Giter Site home page Giter Site logo

Comments (20)

cnpetra avatar cnpetra commented on August 28, 2024

Thanks, will look into it once I find a Mac. Can you provide any info on LAPACK/BLAS u’re using? At first sight, it looks like the issue is related to that.

from hiop.

goxberry avatar goxberry commented on August 28, 2024

I think it's linking to the Accelerate framework right now. I'll try linking to a different LAPACK library.

from hiop.

goxberry avatar goxberry commented on August 28, 2024

I see BLAS calls in HiOp that look like, for instance, dgemv_, which assumes Fortran symbols are exported with trailing underscores. On my system, Fortran name-mangling uses leading and trailing underscores, so the BLAS library from reference LAPACK exports the symbol _dgemv_, and so does OpenBLAS:

snippet of nm libopenblas.a from OpenBLAS:

/Users/oxberry1/spack/opt/spack/darwin-sierra-x86_64/clang-8.1.0-apple/openblas-0.2.20-dxpaoysvipwyqcscj5n5j6t5cvqtldr2/lib/libopenblas.a(dgemv.o):
                   U ___assert_rtn
                   U ___stack_chk_fail
                   U ___stack_chk_guard
                   U _blas_memory_alloc
                   U _blas_memory_free
  0000000000000000 T _dgemv_
                   U _dgemv_n
                   U _dgemv_t
                   U _dscal_k
                   U _xerbla_
  0000000000000300 s l_dgemv_.gemv

snippet of nm libblas.a from reference LAPACK:

/Users/oxberry1/spack/opt/spack/darwin-sierra-x86_64/clang-8.1.0-apple/netlib-lapack-3.7.1-hxqwiepbfb3forawjin3gmj6rpb6cmxk/lib/libblas.a(dgemv.f.o):
 0000000000000780 s EH_frame1
 0000000000000000 T _dgemv_
                  U _lsame_
                  U _xerbla_
 00000000000006c3 s lC1
 00000000000006c4 s lC2
 00000000000006c5 s lC3
 00000000000006d0 s lC4
 00000000000006c6 s lC5

The compiler stack I've been using is Apple Clang 8.1 (from XCode 8.3) and gfortran 7.2.0 (from GCC 7.2.0). There are a bunch of ways around this issue, but none of them are quick:

  • on my side, I could force gfortran to export Fortran symbols without a leading underscore using -fno-leading-underscore, but that option means that other libraries will also expect LAPACK without leading underscores, so it might break other libraries

  • hypre uses C preprocessor macros to add leading and trailing underscores as needed, and then uses GNU Autotools to detect how Fortran symbols are exported

  • use CBLAS and LAPACKE, which is a standard part of LAPACK as of version 3.4.0

  • add a fake Fortran file and use CMake to detect the symbol mangling, which adds an unnecessary Fortran dependency to the project

For now, I'll stick to using HiOp on the clusters, because I know it works there. If I need to run HiOp on my laptop for some reason, I can consult with you and put together a patch, if you're interested.

from hiop.

cnpetra avatar cnpetra commented on August 28, 2024

@junkudo has a fix for the fortran name mangling and will get in here soon...

from hiop.

junkudo avatar junkudo commented on August 28, 2024

I can fix the fortran name mangling this weekend. :)

from hiop.

jandrej avatar jandrej commented on August 28, 2024

I get segfaults as well using clang5 on linux when I try to run the examples. With GCC everything works fine.

from hiop.

cnpetra avatar cnpetra commented on August 28, 2024

Julian, thanks for reporting. Apparently, hiop has all kind of issues with clang.

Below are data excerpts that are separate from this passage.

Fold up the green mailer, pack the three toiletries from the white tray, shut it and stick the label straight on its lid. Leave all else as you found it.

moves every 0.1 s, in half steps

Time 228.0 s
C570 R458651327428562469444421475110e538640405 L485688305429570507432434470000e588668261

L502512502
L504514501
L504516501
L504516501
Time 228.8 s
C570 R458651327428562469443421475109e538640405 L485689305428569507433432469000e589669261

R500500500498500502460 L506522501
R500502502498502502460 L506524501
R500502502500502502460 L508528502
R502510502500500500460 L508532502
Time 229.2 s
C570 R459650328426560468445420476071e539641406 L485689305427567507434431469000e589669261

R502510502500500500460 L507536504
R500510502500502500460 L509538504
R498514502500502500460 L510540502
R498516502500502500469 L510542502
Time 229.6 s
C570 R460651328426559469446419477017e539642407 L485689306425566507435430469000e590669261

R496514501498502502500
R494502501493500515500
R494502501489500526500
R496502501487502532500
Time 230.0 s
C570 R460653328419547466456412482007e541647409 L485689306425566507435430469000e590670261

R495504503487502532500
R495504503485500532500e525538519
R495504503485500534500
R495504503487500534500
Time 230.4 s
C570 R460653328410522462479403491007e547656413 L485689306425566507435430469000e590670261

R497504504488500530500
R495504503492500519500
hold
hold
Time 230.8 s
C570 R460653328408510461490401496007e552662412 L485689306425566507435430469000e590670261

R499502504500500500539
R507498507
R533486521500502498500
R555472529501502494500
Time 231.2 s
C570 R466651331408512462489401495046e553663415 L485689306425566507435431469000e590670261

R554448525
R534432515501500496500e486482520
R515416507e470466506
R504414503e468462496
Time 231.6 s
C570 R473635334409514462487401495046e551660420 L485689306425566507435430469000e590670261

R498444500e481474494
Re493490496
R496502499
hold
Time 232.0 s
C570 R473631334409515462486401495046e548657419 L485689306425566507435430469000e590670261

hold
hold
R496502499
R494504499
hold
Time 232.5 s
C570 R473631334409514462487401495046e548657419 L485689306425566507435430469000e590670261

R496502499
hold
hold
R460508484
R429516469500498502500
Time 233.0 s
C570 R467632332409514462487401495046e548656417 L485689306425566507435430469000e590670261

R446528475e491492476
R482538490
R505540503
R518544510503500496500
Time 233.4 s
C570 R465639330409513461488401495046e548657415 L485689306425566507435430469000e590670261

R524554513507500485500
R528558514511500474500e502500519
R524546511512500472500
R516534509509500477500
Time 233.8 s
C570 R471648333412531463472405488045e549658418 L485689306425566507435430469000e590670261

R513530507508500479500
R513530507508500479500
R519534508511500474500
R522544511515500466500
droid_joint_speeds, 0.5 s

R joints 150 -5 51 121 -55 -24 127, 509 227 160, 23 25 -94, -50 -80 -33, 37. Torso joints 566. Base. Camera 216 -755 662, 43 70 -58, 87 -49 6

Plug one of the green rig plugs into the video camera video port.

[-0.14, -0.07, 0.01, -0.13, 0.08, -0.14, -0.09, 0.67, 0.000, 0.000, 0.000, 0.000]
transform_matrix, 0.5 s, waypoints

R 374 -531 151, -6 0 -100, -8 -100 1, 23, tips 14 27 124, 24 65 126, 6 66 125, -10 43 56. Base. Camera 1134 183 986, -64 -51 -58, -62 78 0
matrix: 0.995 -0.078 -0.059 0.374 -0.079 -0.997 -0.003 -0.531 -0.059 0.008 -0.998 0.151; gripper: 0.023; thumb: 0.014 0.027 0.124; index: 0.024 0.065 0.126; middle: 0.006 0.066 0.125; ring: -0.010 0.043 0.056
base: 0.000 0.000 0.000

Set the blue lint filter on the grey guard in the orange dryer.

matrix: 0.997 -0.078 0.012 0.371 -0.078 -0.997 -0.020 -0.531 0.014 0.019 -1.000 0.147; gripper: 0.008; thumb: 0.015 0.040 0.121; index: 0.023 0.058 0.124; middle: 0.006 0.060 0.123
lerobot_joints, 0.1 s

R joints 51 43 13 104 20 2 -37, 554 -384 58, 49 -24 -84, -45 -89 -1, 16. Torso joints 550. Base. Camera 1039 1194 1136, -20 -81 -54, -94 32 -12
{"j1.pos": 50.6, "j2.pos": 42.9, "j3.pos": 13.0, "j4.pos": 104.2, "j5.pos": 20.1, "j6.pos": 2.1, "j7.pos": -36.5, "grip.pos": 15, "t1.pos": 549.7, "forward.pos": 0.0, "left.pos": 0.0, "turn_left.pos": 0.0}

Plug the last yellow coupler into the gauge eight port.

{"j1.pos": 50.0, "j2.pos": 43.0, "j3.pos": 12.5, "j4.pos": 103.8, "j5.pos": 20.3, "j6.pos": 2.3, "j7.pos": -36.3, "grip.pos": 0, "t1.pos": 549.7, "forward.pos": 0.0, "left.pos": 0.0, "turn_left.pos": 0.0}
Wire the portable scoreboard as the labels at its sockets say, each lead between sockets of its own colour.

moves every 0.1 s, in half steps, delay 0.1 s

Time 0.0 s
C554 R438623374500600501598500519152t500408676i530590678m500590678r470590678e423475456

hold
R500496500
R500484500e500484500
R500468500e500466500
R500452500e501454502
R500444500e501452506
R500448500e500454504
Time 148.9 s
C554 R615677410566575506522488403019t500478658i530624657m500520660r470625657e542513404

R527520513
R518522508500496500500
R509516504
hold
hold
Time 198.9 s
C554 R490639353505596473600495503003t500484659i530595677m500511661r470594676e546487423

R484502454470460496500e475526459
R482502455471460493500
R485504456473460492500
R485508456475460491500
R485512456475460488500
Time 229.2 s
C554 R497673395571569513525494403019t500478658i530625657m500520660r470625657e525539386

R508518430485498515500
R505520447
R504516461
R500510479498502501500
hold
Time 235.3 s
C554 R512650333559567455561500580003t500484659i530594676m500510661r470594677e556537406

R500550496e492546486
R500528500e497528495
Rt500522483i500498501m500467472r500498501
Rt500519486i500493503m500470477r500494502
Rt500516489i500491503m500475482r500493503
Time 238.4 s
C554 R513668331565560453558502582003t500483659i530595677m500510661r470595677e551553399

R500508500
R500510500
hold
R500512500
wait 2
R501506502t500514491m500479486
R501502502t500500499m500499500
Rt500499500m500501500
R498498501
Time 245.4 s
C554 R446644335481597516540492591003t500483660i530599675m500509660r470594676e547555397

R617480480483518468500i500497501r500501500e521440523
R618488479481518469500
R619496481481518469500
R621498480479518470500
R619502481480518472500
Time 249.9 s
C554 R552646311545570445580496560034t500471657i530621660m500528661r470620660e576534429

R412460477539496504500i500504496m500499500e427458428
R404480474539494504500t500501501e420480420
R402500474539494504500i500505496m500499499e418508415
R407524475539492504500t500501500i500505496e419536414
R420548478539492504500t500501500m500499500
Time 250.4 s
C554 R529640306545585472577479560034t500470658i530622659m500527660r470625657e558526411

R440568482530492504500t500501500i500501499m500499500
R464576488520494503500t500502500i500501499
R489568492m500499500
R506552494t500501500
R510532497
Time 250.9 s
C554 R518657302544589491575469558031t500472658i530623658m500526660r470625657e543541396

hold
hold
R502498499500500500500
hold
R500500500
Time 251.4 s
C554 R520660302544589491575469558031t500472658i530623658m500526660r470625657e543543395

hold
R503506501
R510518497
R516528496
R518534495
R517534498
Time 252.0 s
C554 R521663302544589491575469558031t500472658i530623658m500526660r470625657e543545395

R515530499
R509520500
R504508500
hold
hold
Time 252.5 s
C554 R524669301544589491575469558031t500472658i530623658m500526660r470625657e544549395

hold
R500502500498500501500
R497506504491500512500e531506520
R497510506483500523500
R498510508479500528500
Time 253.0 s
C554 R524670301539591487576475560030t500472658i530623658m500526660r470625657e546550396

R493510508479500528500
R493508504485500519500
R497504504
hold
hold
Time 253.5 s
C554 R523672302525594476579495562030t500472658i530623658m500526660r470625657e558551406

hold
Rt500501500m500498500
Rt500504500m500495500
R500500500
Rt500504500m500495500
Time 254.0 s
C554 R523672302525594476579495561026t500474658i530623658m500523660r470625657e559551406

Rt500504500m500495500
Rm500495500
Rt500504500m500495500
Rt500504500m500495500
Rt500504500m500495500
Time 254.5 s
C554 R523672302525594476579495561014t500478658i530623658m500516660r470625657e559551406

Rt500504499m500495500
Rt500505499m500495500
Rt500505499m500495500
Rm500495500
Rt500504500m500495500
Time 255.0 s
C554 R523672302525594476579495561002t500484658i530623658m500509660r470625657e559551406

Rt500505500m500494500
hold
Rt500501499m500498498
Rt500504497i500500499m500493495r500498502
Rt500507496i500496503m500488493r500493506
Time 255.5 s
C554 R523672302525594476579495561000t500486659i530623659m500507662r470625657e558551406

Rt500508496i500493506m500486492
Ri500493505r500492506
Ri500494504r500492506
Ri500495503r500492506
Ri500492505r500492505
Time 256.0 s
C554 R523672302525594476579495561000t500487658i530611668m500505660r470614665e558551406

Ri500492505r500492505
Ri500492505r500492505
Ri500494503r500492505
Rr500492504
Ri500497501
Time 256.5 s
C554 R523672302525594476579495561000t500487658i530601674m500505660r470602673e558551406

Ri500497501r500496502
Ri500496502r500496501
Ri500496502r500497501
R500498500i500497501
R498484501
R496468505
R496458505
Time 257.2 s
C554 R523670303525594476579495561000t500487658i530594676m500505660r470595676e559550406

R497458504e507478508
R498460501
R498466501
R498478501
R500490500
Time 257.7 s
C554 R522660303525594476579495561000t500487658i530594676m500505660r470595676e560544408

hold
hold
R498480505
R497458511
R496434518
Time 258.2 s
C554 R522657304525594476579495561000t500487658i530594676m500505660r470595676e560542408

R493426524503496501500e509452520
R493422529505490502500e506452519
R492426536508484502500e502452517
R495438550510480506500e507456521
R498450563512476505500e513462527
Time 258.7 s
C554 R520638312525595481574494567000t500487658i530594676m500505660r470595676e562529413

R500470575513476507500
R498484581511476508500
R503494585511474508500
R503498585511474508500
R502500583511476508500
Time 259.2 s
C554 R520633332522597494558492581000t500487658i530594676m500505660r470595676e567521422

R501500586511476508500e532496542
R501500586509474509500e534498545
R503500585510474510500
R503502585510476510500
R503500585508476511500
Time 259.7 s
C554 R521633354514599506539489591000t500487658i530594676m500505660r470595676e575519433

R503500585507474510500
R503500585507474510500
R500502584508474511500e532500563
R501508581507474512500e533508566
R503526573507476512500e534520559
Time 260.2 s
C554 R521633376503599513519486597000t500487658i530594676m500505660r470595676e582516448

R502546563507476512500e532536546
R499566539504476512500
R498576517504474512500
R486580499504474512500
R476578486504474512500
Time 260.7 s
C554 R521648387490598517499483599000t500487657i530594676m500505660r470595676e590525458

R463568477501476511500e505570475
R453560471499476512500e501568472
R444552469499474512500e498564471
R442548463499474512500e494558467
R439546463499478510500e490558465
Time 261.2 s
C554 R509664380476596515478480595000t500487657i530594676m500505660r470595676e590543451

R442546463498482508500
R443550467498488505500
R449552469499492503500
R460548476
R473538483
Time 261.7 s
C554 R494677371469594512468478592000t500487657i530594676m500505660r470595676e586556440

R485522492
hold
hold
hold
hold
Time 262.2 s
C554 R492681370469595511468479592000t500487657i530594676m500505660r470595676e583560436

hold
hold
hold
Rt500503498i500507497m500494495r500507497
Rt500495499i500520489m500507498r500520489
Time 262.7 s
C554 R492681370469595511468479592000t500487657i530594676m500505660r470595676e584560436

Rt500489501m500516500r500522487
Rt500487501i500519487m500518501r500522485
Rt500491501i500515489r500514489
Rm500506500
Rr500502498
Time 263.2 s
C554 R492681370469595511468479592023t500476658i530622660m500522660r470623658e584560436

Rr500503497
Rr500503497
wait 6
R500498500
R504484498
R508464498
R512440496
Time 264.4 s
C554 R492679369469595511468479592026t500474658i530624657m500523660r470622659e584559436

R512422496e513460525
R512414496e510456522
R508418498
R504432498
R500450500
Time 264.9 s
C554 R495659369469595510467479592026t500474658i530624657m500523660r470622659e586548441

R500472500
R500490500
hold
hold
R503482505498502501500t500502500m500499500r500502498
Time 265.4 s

clang5 means it's coming with llvm5, or its clang version 5.0 ?

I only have clang v3.4.2 on my linux box.

clang --version
clang version 3.4.2 (tags/RELEASE_34/dot2-final)
Target: x86_64-redhat-linux-gnu
Thread model: posix

from hiop.

jandrej avatar jandrej commented on August 28, 2024

It's clang version 5.0 from the llvm ubuntu repositories. Let me know if I can give further information which could help.

~$ clang -v
clang version 5.0.1-svn325091-1~exp1 (branches/release_50)
Target: x86_64-pc-linux-gnu
Thread model: posix

from hiop.

jandrej avatar jandrej commented on August 28, 2024

Just for your info. The disassembly states a UD2 instruction. This means clang recognized undefined behavior in the code. It's located in

bool hiopHessianLowRank::updateLogBarrierDiagonal(const hiopVector& Dx)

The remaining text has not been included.